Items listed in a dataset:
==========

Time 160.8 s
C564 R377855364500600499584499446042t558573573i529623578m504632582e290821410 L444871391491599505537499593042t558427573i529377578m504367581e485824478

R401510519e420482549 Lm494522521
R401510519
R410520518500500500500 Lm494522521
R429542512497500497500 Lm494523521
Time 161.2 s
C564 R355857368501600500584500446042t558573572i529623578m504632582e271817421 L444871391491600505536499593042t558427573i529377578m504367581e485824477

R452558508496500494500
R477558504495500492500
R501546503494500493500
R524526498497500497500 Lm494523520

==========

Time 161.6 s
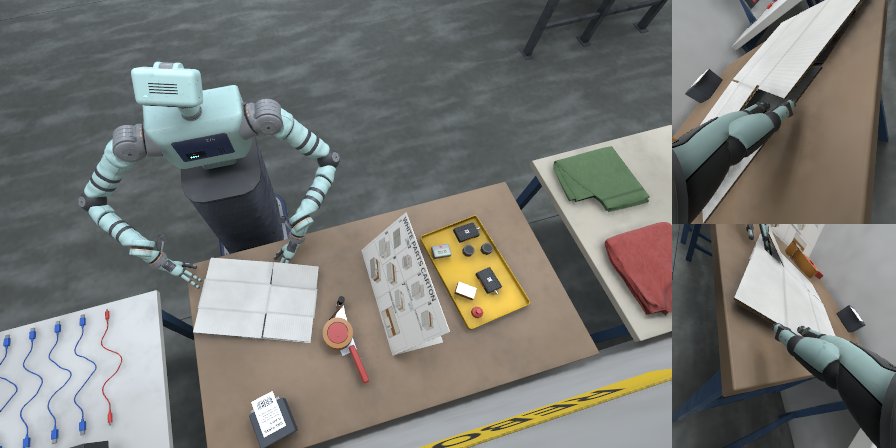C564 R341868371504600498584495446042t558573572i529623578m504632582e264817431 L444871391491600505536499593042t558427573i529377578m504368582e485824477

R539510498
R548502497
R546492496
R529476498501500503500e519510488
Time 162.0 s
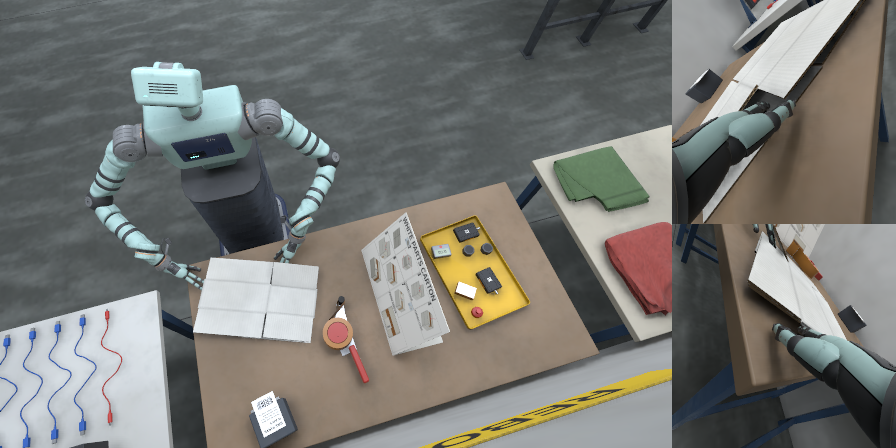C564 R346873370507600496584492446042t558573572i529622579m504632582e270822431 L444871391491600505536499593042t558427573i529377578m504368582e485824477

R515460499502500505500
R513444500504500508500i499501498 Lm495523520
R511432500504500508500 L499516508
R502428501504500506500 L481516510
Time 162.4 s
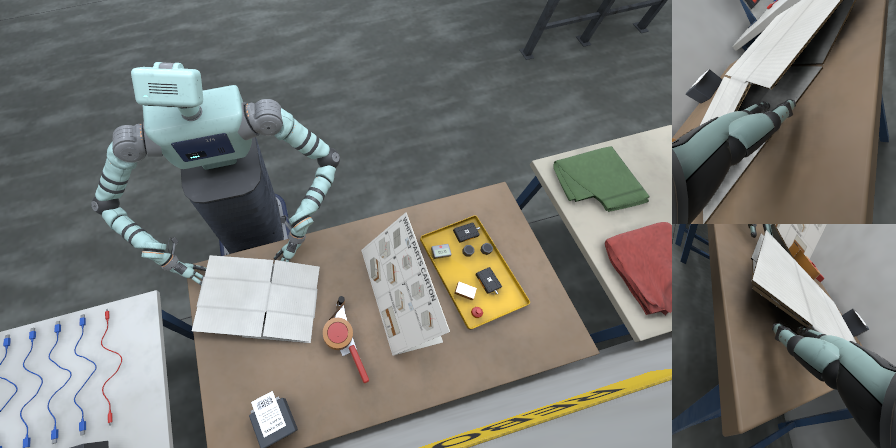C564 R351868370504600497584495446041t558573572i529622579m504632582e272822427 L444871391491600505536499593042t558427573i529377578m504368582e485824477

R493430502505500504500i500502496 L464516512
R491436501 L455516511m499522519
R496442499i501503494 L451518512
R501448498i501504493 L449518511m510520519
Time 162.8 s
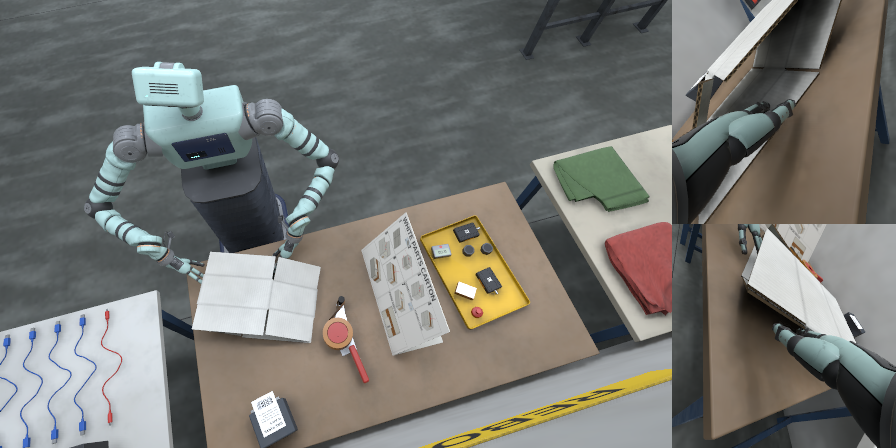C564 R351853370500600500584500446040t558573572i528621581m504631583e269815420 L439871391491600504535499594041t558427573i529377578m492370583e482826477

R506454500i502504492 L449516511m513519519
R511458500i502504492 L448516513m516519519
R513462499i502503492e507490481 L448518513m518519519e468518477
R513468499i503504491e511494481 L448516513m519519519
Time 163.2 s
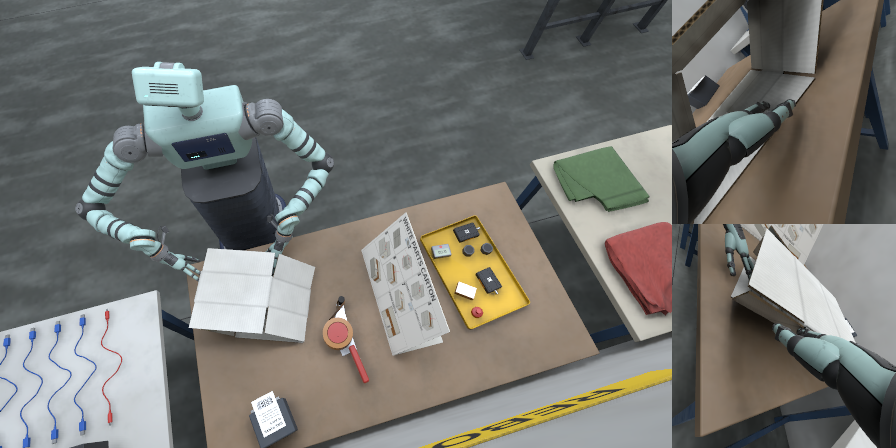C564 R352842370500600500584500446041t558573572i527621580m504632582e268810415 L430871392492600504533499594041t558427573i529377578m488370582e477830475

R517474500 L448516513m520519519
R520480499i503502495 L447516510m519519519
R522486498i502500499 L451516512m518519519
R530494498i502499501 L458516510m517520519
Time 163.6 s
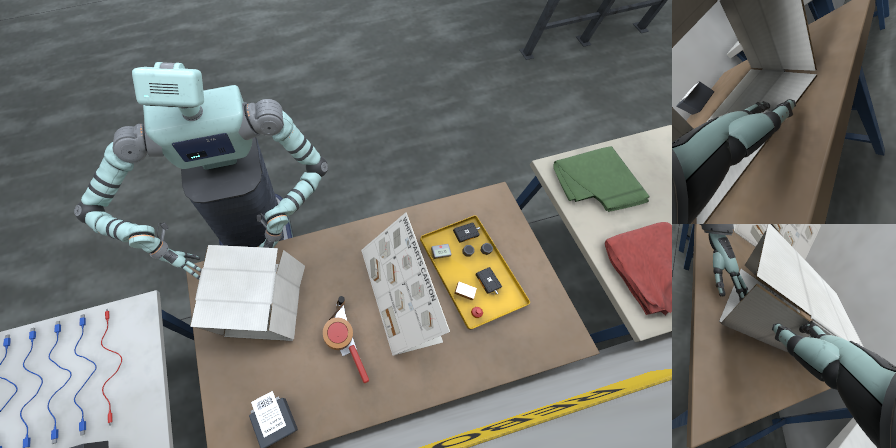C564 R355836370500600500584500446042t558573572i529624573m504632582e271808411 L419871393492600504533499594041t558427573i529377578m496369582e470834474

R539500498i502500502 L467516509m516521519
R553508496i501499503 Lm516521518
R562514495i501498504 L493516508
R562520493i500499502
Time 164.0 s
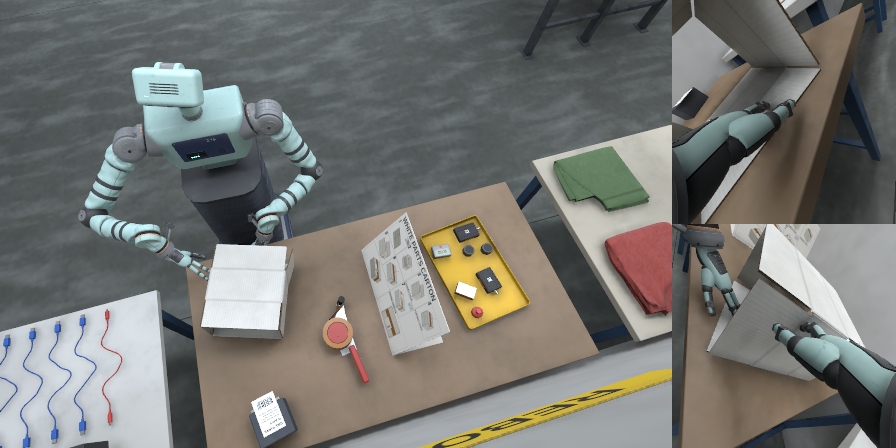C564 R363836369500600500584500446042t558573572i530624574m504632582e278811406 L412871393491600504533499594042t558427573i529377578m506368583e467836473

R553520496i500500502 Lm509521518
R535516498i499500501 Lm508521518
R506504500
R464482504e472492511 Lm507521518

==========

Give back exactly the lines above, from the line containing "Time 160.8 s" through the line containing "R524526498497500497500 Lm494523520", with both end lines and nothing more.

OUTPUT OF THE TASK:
Time 160.8 s
C564 R377855364500600499584499446042t558573573i529623578m504632582e290821410 L444871391491599505537499593042t558427573i529377578m504367581e485824478

R401510519e420482549 Lm494522521
R401510519
R410520518500500500500 Lm494522521
R429542512497500497500 Lm494523521
Time 161.2 s
C564 R355857368501600500584500446042t558573572i529623578m504632582e271817421 L444871391491600505536499593042t558427573i529377578m504367581e485824477

R452558508496500494500
R477558504495500492500
R501546503494500493500
R524526498497500497500 Lm494523520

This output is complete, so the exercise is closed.